Today, data science is all that organizations are busy focusing on. That’s because, over the last decade, there has been so much data generated as well as retained by companies, also known as ‘big data’ that can be used in many innovative ways to make smarter decisions.
The power of big data is evident in multiple industries now. In a healthcare company, big data can actually save and improve lives. By having plentiful data of a patient and the surroundings they stay in, it is possible to construct models that can be trained to anticipate various results of interest. For instance, models can be designed to foresee the progression of a disease that can be incredibly helpful in disease planning as well as management.
The people who are responsible for making sense out of the data available to any organization are known as data scientists. They are the ones who can figure out how and where to use data in the best possible manner. The role of a data scientist is a blend of a statistician, an engineer, and an analyst. No wonder that it is declared as the “sexiest job title of the 21st century” by Harvard Business Review.

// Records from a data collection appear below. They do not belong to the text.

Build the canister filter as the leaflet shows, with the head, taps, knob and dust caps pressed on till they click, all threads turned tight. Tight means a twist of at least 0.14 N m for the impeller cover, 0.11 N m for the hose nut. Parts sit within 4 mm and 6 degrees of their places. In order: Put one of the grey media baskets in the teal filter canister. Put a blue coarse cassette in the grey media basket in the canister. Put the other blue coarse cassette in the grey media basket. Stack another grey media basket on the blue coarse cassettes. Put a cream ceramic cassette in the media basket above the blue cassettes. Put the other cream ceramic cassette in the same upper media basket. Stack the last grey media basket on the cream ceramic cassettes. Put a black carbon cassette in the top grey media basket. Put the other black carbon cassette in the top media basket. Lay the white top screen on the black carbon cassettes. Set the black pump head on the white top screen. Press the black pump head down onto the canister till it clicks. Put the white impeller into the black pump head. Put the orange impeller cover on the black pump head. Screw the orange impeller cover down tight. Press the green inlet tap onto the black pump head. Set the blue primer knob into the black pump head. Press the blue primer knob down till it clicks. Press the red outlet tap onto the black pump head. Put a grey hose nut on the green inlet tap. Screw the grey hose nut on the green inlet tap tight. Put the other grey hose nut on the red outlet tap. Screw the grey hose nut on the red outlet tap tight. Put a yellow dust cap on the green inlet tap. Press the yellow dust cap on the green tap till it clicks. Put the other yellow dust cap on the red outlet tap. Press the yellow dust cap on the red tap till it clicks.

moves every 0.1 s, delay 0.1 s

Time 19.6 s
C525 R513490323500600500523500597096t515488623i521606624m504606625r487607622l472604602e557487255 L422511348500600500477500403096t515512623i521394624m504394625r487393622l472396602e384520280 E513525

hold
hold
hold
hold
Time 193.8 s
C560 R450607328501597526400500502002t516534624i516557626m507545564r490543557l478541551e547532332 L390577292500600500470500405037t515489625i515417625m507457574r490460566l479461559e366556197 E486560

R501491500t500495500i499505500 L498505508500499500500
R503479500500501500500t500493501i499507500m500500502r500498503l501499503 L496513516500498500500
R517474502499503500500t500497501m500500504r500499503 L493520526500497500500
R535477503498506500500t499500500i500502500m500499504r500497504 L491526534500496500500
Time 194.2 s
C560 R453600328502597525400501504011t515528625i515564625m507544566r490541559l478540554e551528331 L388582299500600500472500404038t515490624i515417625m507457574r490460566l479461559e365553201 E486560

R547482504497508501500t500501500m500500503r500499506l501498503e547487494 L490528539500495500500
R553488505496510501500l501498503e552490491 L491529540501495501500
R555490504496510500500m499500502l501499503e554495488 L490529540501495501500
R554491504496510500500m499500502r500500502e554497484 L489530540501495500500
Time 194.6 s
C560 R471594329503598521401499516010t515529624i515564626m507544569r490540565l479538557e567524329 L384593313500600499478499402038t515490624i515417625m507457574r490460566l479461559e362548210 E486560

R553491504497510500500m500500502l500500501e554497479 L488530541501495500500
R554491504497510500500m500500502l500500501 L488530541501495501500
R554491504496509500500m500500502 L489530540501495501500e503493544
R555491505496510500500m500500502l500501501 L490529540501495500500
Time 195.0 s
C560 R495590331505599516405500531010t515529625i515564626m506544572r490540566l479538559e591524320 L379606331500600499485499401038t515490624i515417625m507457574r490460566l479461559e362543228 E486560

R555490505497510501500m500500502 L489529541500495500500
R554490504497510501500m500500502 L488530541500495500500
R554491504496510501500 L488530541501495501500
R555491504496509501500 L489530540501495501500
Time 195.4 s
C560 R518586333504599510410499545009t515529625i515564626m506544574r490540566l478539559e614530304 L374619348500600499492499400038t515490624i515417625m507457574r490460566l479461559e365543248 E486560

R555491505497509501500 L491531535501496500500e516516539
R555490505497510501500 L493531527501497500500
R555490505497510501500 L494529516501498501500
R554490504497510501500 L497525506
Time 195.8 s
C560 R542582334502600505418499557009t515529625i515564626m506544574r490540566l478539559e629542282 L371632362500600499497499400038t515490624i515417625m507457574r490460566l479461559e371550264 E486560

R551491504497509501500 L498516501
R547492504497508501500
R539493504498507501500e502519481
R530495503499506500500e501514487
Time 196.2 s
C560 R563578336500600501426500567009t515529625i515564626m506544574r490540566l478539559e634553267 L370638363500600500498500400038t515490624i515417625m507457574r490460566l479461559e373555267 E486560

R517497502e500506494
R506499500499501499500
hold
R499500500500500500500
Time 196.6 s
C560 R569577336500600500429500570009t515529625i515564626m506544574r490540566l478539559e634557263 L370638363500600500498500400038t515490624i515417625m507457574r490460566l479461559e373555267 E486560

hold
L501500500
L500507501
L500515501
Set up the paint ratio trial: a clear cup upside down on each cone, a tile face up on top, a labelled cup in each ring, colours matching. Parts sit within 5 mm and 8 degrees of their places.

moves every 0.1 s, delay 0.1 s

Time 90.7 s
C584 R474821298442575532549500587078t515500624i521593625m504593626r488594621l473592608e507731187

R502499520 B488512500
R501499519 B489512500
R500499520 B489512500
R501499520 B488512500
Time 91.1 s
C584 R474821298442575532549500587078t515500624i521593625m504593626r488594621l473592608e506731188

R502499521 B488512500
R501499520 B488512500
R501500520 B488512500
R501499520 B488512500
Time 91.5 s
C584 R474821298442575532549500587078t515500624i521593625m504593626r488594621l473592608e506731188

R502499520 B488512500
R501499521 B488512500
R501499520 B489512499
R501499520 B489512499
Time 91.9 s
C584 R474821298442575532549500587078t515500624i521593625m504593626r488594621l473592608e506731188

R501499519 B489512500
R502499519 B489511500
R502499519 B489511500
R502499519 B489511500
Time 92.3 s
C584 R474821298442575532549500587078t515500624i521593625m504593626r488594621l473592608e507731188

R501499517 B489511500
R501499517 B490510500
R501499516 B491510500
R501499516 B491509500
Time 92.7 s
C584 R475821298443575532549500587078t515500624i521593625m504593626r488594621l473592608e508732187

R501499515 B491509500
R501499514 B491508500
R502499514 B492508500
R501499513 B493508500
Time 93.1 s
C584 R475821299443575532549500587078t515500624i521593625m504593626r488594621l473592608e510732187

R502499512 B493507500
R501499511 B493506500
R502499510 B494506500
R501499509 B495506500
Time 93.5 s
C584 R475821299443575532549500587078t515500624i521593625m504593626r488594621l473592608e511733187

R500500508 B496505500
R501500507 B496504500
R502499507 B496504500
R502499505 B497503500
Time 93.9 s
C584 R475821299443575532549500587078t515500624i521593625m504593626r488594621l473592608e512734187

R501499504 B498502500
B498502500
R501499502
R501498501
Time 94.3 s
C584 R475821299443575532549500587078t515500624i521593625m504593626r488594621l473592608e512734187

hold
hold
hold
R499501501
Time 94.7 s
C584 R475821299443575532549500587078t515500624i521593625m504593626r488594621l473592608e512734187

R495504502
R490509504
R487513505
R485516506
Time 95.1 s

Due to recent development in the field of data science, the position of a microsoft power automate vs uipath has begun to seem quite enticing to loads of people who now aspire to attain a data scientist jobs. To cater the need of such people, various institutes are introducing data science certification courses for imparting data science knowledge to those who wish to have a successful career in big data.
Now let us look the tasks carried out by a data scientist.
- Data analysis
- Modeling/statistics
- Engineering/prototyping
The work of a data scientist begins with cleaning the data. As there are large bulks of data available with an enterprise that is not in the proper format. A data scientist makes this data presentable and put it in a format that is easy to use. Now comes the analysis part.
Data analysis
This is the part where a data scientist works with large sets of data that are too huge for a spreadsheet or even a whole computer. By creating plots of the data, a data scientist is able to explain the data in a manner that it becomes extremely easy to act on it. For instance, at Facebook, the data scientists were able to evaluate that having at the minimum ten friend’s guarantees that a user will keep operating the website, hence, there are multiple types of machinery applied by Facebook to help us find friends.
Modeling/statistics
It is during this time that theoretic knowledge crawls into data science. When you reach a state when the data is already clean and understandable, you need to make predictions from that data. This step involves a lot of complications.
Thanks to machine learning, we can avail various strong algorithms to build a model for tackling problems, however, there is no surety whether that model will work best for you. So, data scientists analyze those models and also go back and refer the data in order to come up with unique features to make improvements in the model.
Engineering/prototyping
In this part, a data scientist builds a kind of data product for those who don’t have a detailed learning of data science. This involves many patterns that comprise of a visualization, an application or a metric on a dashboard.
If a data scientist will make a full-fledged application or only a proof of concept will bank on the amount of data available and the final consumers.